Bibliographical references

In an hypertext document, references may point to an html file on the Web, to a bibliographic entry for the referenced document, or to both. The following classes are used to distinguish the three cases, and their treatment is described.

BIB.REF
The URL is added to the text between parenthesis. When no class is specified, BIB.REF is assumed.
BIB.ENTRY
The entry found at the URL is added to the table of references.
BIB.NOREF
Nothing is added to the table of references, usually because a BIB.ENTRY link is already present and should go in the table of references.

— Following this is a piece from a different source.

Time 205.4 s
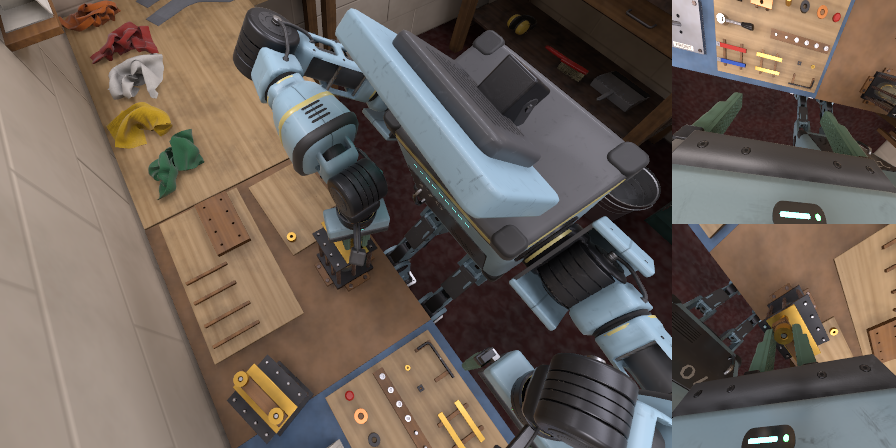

The referenced bibliographic entries must use the following classes, with the specified fields, inspired from the LaTeX bibtex entries.

BIB.ARTICLE
Fields: author, title, journal, year, and optionally volume, number, pages, month, url, note.
BIB.BOOK
Fields: author or editor, title, publisher, year, and optionally volume/number, series, address, edition, month, url, note.
BIB.BOOKLET
Fields: title, and optionally author, howpublished, address, month, year, url, note.
BIB.INBOOK
Fields: author or editor, title, chapter and/or pages, publisher, year, and optionally volume or number, series, type, address, edition, month, url, note.
BIB.INCOLLECTION
Fields: author, title, booktitle, publisher, year, and optionally volume or number, series, type, chapter, pages, address, edition, month, url, note.
BIB.INPROCEEDINGS
Fields: author, title, booktitle, year, and optionally editor, volume or number, series, pages, address, month, organization, publisher, url, note.
BIB.MANUAL
Fields: title, and optionally author, organization, address, edition, month, year, url, note.
BIB.MSTHESIS
Fields: author, title, school, year, and optionally type, address, month, url, note.
BIB.PHDTHESIS
Fields: author, title, school, year, and optionally type, address, month, url, note.
BIB.MISCENTRY
Fields: optionally author, title, howpublished, month, year, url, note.
BIB.PROCEEDINGS
Fields: title, year, and optionally editor, volume or number, series, address, month, organization, publisher, url, note.
BIB.TECHREPORT
Fields: author, title, institution, year, and optionally type, number, address, month, url, note.
BIB.UNPUBLISHED
Fields: author, title, note, and optionally month, year, url.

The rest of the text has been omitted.